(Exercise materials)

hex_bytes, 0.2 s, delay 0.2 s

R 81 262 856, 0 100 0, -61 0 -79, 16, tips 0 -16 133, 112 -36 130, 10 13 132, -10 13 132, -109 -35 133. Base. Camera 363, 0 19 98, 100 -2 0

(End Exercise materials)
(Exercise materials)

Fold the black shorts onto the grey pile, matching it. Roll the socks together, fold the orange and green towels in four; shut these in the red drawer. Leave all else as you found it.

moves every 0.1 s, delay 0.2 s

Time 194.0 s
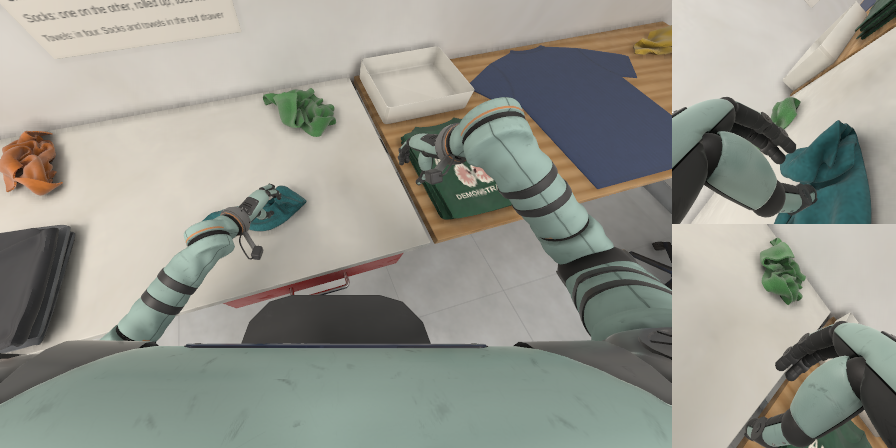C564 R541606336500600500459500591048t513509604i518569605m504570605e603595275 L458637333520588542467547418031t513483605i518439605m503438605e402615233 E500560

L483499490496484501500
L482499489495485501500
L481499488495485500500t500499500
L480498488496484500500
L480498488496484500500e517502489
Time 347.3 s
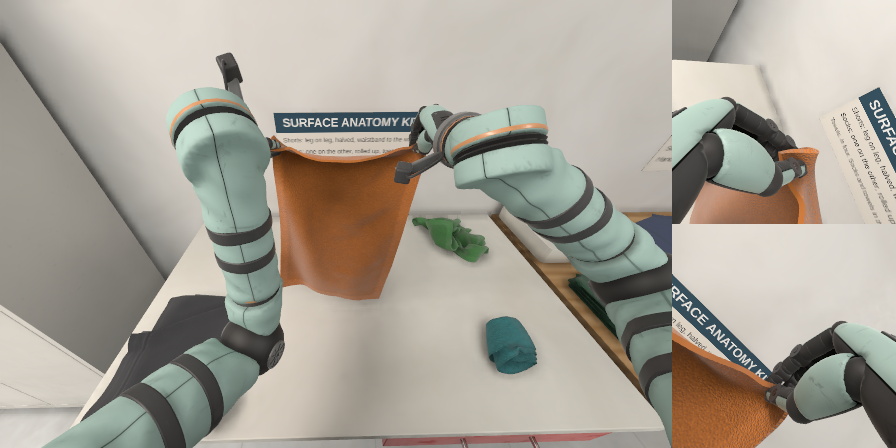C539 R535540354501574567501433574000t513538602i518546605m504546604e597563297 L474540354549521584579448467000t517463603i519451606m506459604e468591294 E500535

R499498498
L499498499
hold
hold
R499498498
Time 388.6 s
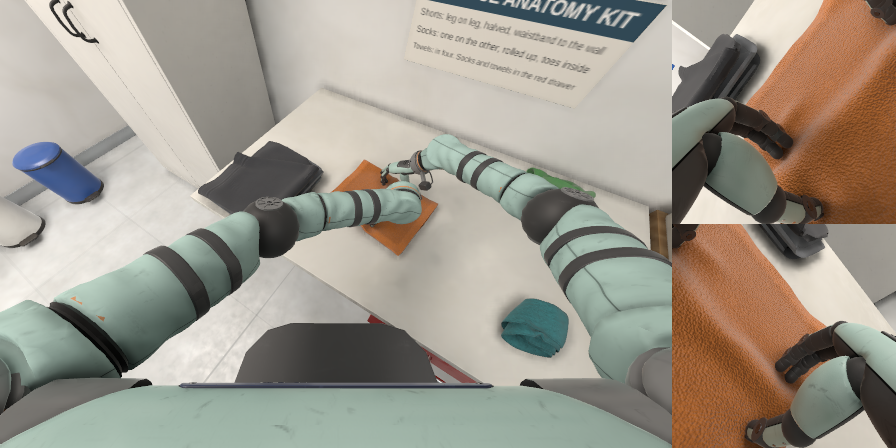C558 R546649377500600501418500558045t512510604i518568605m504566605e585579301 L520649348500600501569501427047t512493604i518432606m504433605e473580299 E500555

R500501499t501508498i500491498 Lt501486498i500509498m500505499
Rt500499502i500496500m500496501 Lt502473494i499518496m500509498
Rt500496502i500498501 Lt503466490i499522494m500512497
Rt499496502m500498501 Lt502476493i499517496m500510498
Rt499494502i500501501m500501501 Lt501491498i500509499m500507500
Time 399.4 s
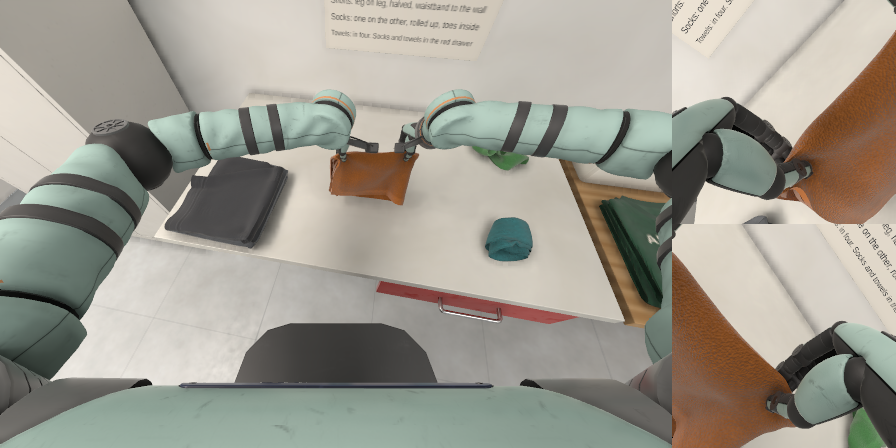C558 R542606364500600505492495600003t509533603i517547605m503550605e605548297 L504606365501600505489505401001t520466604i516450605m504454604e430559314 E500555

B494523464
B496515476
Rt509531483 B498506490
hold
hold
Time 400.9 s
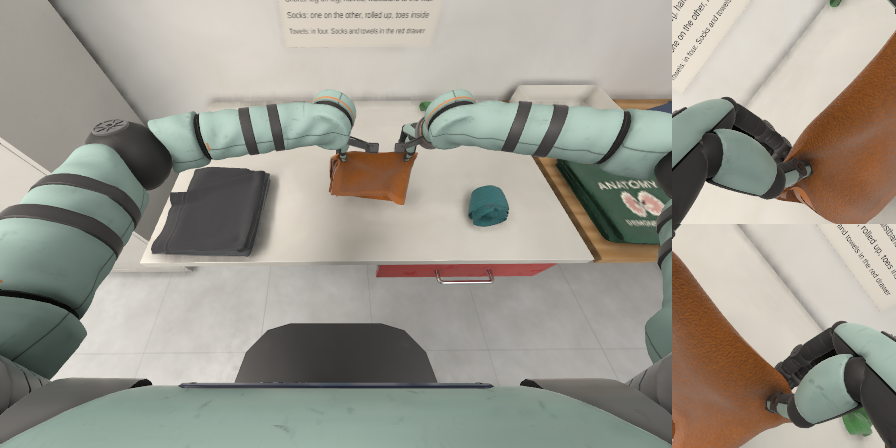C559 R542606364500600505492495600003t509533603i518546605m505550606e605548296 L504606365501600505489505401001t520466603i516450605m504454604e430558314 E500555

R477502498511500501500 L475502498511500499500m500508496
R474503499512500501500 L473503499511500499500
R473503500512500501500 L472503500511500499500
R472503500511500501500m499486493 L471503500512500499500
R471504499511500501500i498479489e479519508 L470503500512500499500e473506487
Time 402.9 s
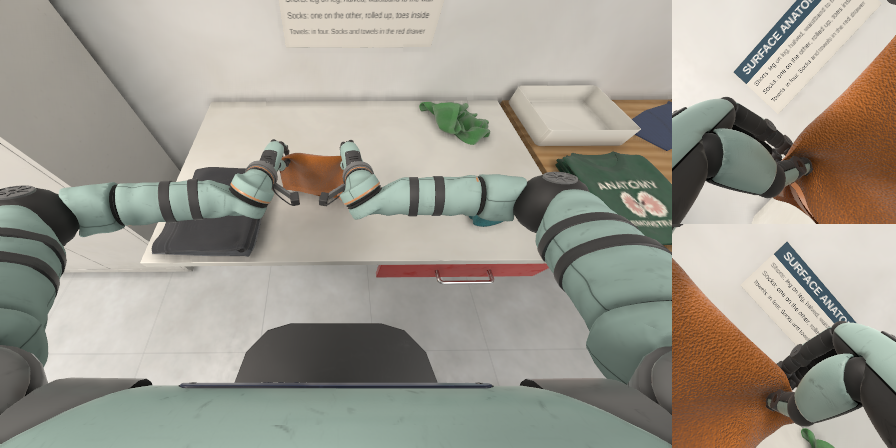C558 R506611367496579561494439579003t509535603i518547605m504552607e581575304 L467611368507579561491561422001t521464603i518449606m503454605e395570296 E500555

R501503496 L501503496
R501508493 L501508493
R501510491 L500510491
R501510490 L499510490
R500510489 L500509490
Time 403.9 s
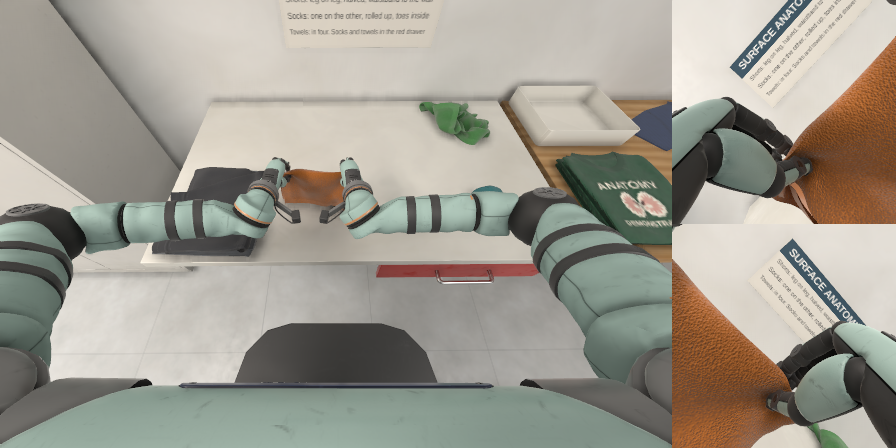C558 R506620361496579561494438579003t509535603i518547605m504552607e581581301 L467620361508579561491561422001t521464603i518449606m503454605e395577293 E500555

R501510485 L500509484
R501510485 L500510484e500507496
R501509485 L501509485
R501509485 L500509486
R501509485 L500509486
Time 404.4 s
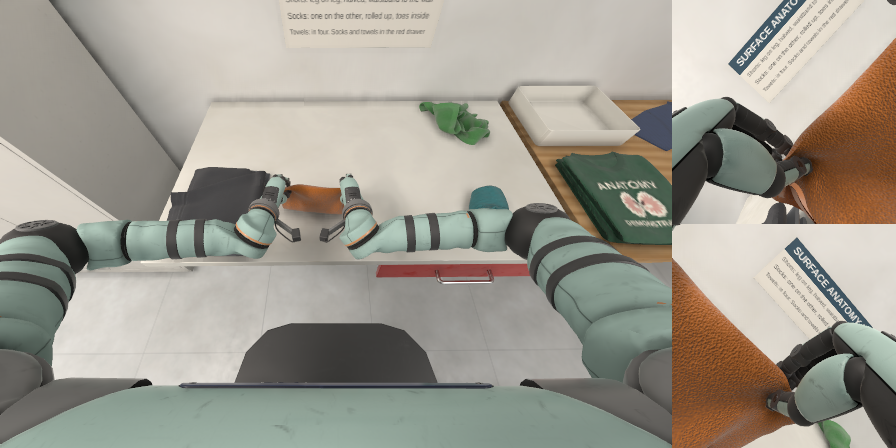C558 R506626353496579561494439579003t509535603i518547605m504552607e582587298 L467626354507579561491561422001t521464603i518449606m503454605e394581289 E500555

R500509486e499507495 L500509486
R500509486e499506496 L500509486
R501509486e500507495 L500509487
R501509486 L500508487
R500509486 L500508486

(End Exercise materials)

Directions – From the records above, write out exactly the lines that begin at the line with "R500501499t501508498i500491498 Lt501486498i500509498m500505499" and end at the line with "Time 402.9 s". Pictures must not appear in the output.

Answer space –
R500501499t501508498i500491498 Lt501486498i500509498m500505499
Rt500499502i500496500m500496501 Lt502473494i499518496m500509498
Rt500496502i500498501 Lt503466490i499522494m500512497
Rt499496502m500498501 Lt502476493i499517496m500510498
Rt499494502i500501501m500501501 Lt501491498i500509499m500507500
Time 399.4 s
C558 R542606364500600505492495600003t509533603i517547605m503550605e605548297 L504606365501600505489505401001t520466604i516450605m504454604e430559314 E500555

B494523464
B496515476
Rt509531483 B498506490
hold
hold
Time 400.9 s
C559 R542606364500600505492495600003t509533603i518546605m505550606e605548296 L504606365501600505489505401001t520466603i516450605m504454604e430558314 E500555

R477502498511500501500 L475502498511500499500m500508496
R474503499512500501500 L473503499511500499500
R473503500512500501500 L472503500511500499500
R472503500511500501500m499486493 L471503500512500499500
R471504499511500501500i498479489e479519508 L470503500512500499500e473506487
Time 402.9 s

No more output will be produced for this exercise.